The ITIF report said if Washington wanted advanced industries to constitute the same share of the US economy as the country did of global gross domestic product (GDP), output would have to expand by US$99 billion annually. To equal China, output would have to expand by 42 per cent, or US$679 billion annually.

“Moving the United States from below the global average in advanced-industry production to at least 15 per cent above the global average would bring about a big change,” he said.

“It would dramatically reduce America’s trade deficit. It would significantly weaken America’s dependence on China, while at the same time slowing China’s advance.

“The reality is that the long-term economic cost of not having robust hi-tech manufacturing would be much higher than the cost of reconstituting it.”

China’s industrial policy has long been a point of contention for the US and other Western nations.

Washington has accused China of unfair trade practices, including intellectual property theft, forced technology transfer, a lack of market access for American companies and using state subsidies that create an uneven playing field for foreign firms.

China, meanwhile, has accused the US of trying to restrict its rise as a global economic power.

China outspends every other country when it comes to supporting industrial policy, according to a separate study by the Centre for Strategic and International Studies (CSIS), a US think tank.

In 2019, China is estimated to have spent at least 1.73 per cent of GDP to help its industries, said the report released last month.

That is more than twice as much as South Korea, the second-largest spender. In dollar terms, China spends more than twice as much as the US, the study found.

The research, funded by the US Department of State, defined industrial policy as any state intervention – whether explicit or implicit – that aims to reallocate resources to support certain firms or sectors to achieve one or more policy objectives.

Atkinson said the US could take a leaf out of Germany’s book, which had seen its output in advanced industries as a proportion of GDP increase from 27 per cent more than the global average in 1995 to 74 per cent more in 2018, even though its share of global output declined in all seven industries in the Hamilton Index.

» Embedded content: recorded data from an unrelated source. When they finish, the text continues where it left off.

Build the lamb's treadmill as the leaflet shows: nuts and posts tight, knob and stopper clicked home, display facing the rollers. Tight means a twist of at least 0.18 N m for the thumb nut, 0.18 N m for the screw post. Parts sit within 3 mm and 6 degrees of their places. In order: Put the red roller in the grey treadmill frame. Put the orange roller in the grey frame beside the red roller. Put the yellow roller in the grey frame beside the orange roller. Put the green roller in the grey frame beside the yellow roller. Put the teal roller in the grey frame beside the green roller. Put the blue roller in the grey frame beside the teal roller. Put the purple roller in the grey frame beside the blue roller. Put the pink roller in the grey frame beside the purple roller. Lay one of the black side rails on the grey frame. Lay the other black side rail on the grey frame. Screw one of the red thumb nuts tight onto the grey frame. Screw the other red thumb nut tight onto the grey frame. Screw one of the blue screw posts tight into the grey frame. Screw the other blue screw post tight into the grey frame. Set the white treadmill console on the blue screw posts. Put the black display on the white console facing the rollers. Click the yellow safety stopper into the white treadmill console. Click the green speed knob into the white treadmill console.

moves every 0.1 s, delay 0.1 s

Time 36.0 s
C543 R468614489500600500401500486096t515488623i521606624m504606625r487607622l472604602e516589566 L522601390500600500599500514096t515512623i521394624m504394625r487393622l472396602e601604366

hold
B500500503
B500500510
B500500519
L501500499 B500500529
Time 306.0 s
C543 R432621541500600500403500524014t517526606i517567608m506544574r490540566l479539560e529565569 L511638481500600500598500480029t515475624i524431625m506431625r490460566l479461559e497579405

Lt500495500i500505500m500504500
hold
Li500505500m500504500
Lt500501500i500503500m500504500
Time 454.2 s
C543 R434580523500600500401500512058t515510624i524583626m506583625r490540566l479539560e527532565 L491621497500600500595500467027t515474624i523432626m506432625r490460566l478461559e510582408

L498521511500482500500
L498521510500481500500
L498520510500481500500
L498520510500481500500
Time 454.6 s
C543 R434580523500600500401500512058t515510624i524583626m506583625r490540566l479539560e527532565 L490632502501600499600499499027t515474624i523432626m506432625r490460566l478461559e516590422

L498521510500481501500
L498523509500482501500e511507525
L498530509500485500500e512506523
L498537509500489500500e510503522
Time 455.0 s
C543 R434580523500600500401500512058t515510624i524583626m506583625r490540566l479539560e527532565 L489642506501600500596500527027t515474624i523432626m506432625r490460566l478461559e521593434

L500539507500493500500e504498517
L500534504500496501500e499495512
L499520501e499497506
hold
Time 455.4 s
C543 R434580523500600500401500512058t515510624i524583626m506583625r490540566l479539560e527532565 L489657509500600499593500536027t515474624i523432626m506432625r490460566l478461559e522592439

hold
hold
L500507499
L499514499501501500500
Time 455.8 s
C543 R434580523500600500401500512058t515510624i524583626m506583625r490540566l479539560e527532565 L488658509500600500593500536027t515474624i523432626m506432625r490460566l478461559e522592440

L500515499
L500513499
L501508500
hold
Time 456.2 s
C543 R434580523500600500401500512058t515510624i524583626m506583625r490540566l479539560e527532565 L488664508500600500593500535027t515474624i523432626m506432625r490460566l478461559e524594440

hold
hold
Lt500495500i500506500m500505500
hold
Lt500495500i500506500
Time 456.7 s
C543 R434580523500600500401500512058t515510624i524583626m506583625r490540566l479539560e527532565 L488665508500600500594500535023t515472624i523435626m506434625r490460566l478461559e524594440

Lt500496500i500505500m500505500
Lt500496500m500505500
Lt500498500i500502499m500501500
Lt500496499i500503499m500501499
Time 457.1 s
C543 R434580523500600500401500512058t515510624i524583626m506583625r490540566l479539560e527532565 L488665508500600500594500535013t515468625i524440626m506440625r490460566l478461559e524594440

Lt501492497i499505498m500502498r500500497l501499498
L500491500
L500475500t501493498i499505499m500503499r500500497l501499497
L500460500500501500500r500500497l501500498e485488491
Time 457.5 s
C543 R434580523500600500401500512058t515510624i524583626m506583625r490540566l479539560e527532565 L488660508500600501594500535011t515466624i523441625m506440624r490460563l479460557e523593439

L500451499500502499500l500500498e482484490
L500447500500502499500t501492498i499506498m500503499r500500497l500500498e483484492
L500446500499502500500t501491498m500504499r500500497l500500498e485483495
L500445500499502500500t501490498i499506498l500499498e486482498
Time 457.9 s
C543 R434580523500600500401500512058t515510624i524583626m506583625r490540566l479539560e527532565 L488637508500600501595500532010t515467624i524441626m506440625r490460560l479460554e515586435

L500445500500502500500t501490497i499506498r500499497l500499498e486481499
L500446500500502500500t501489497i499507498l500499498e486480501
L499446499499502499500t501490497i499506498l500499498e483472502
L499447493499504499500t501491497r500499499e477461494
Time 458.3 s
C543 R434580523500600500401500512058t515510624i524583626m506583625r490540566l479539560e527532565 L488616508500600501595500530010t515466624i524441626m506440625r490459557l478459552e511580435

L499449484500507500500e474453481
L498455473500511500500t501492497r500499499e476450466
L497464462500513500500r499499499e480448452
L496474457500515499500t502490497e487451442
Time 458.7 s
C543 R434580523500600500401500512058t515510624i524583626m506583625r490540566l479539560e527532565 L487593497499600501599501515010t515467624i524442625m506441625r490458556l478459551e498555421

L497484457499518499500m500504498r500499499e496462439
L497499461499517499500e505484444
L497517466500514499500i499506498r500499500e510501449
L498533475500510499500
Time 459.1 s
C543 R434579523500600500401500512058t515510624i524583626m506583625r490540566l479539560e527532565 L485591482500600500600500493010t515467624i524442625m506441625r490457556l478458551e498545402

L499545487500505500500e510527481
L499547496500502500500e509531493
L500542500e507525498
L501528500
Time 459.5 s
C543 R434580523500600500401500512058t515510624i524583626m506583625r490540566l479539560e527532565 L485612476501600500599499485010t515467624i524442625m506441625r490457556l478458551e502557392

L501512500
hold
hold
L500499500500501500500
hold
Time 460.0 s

As a share of its economy, Germany’s motor vehicle industry is three times the global average, and its machinery industry 2.5 times the global average. Germany trails the US in information services, but it still grew to more than 26 per cent of the global average in 2018.

“Germany has long been a model of how to succeed in advanced manufacturing – from its vocational training programmes for workers to its collaborative model of research and development, with a clarity of purpose between industry and government.

“So, at least when it comes to policies, America could replicate German successes. But to date it has chosen not to,” said Atkinson.

However, if US policymakers continue to dither, the US could very well “reach a point of no return within this decade”, said Atkinson, where the country will have permanently lost competitive advantage in most advanced-industry sectors.

“We only have to look at Russia to see what weakness in advanced production does to a country’s autonomy,” he said.

The Hamilton Index aggregates data from the Organisation for Economic Co-operation and Development on value-added production in these seven advanced-industry sectors. The full data set covers 66 countries over the 24-year period.